NewStar CTF2024 Week1~Week3WEB WP
Week1
PangBai 过家家(1)
level1提示我们要去看header,直接bp抓包
直接访问Location的地址来到level2
来到level3
来到level4
UA头改成 Papa/1.0(一开始我也是看了wp才知道要加/1.0)
https://developer.mozilla.org/en-US/docs/Web/HTTP/Headers/User-Agent
来到level5
由于302跳转变成了GET请求 再使用POST传一次
网上试了很多种都无法成功 尝试使用脚本
import requests
# 发送请求
url = "http://127.0.0.1:50908/?ask=miao"
headers = {
"User-Agent": "Papa/5.0 (Windows NT 10.0; Win64; x64; rv:133.0) Gecko/20100101 Firefox/133.0",
"Cookie": "token=eyJhbGciOiJIUzI1NiIsInR5cCI6IkpXVCJ9.eyJsZXZlbCI6NX0.GjgLX_gHD2BDWUC06Mf2WrtfaasNAR8pa8ODphoATK8",
}
# 读取要上传的文件
files = {
"file": ("patch.zip", open("C:\\Users\\26387\\Desktop\\wangannote\\ctf\\ctf 做题记录\\NewStar CTF2024\\patch.zip", "rb"), "application/zip"),
"say": (None, "玛卡巴卡阿卡哇卡米卡玛卡呣")
}
# 发送 PATCH 请求
response = requests.patch(url, headers=headers, files=files)
# 检查响应内容
print(response.text)
拿到token传进去
XFF添加127.0.0.1
其中提到了JWT和y6IlTHorio7ICE82,这个数字和字母组成内容推测应该是JWT的密钥。
尝试伪造后面关卡,发现没有。

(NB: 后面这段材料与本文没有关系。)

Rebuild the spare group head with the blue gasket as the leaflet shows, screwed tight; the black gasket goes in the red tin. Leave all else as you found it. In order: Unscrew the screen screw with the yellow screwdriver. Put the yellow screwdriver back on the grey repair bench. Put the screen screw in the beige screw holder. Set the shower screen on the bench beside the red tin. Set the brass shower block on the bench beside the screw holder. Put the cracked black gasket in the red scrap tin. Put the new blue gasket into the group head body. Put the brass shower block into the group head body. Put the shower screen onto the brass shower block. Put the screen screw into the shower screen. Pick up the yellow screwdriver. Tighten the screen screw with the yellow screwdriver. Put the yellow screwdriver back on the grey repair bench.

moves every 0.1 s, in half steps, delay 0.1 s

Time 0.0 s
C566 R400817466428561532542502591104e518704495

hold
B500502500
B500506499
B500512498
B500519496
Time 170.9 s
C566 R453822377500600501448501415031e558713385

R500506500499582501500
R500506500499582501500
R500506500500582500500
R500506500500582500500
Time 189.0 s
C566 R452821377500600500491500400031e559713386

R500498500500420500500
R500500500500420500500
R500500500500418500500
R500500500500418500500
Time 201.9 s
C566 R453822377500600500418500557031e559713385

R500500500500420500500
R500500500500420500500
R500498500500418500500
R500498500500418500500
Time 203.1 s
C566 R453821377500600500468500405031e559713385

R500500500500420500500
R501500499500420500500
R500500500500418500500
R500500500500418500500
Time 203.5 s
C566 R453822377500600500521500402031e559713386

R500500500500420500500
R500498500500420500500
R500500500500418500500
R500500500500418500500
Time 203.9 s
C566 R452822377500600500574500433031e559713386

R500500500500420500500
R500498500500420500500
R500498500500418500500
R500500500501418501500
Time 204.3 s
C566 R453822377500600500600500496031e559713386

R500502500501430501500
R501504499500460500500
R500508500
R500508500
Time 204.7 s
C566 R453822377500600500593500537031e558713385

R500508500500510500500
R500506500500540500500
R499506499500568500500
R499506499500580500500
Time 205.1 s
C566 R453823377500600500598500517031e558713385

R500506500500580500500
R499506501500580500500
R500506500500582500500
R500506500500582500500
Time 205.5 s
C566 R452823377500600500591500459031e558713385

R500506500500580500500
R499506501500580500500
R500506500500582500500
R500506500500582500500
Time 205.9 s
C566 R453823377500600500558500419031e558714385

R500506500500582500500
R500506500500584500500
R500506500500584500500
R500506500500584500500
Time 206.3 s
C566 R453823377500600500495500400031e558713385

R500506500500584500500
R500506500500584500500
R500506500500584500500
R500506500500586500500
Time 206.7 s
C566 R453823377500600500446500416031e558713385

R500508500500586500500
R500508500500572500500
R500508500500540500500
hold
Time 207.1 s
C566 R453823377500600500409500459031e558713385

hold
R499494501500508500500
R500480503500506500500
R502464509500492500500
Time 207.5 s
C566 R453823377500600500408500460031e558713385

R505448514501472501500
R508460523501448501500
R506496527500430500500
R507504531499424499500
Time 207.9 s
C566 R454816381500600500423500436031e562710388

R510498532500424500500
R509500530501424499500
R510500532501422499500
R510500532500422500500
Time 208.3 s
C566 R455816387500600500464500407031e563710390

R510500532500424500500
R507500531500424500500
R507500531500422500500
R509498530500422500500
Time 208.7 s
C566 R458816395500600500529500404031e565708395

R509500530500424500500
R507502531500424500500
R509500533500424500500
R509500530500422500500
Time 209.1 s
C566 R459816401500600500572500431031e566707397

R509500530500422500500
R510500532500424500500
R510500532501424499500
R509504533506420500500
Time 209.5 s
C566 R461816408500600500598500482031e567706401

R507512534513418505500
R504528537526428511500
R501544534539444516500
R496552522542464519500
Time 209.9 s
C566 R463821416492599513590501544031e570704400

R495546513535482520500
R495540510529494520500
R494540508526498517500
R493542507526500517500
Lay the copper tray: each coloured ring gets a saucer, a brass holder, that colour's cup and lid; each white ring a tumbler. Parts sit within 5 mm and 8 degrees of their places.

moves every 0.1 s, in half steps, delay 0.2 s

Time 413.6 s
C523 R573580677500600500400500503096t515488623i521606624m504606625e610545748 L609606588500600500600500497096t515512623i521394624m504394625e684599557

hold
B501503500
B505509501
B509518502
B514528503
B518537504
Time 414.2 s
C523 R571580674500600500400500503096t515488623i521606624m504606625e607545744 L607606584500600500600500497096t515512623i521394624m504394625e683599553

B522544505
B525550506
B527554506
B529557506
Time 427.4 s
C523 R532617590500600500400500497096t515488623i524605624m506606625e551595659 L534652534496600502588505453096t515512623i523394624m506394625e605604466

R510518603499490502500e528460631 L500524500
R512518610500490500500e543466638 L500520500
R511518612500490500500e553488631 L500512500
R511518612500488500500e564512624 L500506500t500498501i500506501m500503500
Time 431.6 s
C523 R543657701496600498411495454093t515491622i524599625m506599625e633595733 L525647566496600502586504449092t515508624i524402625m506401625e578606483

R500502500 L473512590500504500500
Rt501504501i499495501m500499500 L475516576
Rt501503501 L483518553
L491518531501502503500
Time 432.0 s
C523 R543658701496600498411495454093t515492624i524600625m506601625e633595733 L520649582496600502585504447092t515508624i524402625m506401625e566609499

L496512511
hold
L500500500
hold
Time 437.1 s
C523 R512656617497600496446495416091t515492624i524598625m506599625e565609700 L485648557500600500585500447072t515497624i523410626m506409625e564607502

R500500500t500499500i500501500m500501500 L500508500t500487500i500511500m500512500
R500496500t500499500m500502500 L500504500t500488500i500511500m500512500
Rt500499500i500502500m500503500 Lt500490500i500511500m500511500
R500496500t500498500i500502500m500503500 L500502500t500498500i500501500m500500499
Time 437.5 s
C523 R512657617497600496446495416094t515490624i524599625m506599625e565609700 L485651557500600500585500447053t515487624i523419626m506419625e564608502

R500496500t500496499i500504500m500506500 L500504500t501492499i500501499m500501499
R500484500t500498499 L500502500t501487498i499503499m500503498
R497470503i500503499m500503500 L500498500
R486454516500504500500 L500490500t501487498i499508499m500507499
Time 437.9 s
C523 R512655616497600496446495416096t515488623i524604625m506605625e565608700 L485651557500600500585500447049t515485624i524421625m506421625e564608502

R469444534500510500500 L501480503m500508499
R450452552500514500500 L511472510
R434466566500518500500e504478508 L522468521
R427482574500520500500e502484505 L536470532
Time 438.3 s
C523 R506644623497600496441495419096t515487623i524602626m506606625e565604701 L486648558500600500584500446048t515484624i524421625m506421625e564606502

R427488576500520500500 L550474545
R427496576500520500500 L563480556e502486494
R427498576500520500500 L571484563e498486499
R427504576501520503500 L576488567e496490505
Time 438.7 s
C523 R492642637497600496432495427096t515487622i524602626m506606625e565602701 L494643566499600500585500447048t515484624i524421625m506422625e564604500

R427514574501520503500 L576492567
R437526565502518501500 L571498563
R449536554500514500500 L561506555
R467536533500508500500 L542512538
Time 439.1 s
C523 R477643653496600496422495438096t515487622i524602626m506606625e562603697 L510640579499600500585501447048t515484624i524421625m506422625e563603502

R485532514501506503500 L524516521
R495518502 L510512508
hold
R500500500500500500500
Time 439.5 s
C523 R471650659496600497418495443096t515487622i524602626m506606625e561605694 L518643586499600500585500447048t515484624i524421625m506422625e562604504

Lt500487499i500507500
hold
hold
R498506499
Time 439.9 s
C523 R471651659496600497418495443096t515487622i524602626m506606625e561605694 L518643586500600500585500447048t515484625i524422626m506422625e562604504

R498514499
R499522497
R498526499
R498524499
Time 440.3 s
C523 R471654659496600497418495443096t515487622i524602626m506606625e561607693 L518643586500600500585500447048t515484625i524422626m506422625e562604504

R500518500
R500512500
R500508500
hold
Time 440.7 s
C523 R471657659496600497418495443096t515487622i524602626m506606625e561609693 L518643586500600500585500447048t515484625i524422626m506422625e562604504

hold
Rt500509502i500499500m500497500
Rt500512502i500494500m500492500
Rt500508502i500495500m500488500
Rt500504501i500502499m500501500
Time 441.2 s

同时也证明了JWT 加密的 key 确实为y6IlTHorio7ICE82
虽然没有后面关卡,但有level0
(据说是彩蛋!)
过一遍剧情获得flag
flag{231b8512-187d-88e0-124d-ea39ee02128c}
智械危机
根据题目直接读取/robots.txt
访问/backd0or.php
得到php代码
<?php
function execute_cmd($cmd) {
system($cmd);
}
function decrypt_request($cmd, $key) {
$decoded_key = base64_decode($key);
$reversed_cmd = '';
for ($i = strlen($cmd) - 1; $i >= 0; $i--) {
$reversed_cmd .= $cmd[$i];
}
$hashed_reversed_cmd = md5($reversed_cmd);
if ($hashed_reversed_cmd !== $decoded_key) {
die("Invalid key");
}
$decrypted_cmd = base64_decode($cmd);
return $decrypted_cmd;
}
if (isset($_POST['cmd']) && isset($_POST['key'])) {
execute_cmd(decrypt_request($_POST['cmd'],$_POST['key']));
}
else {
highlight_file(__FILE__);
}
?>
直接跑脚本
import base64
import hashlib
def get_cmd_and_key(decrypted_cmd):
"""
根据已知的解密后的命令(假设是经过原加密逻辑处理后的结果),尝试反推原始的命令(cmd)和密钥(key)。
返回一个包含cmd和key的元组,如果推导过程出现问题(比如无法正确还原等)可能会抛出异常。
"""
# 先将解密后的命令进行Base64编码,得到原始加密前的命令可能的值(假设之前就是先Base64编码后再做其他处理的)
encoded_cmd = base64.b64encode(decrypted_cmd)
encoded_cmd_str = encoded_cmd.decode('utf-8')
# 对编码后的命令进行反转,因为之前加密逻辑中对命令反转后计算MD5作为密钥对比的一部分
reversed_encoded_cmd = encoded_cmd_str[::-1]
# 计算反转后的命令的MD5哈希值,作为密钥的一部分(这里要注意MD5的单向性等特点,只是基于原逻辑关联来用)
hashed_reversed_encoded_cmd = hashlib.md5(reversed_encoded_cmd.encode()).hexdigest()
key = base64.b64encode(hashed_reversed_encoded_cmd.encode()).decode('utf-8')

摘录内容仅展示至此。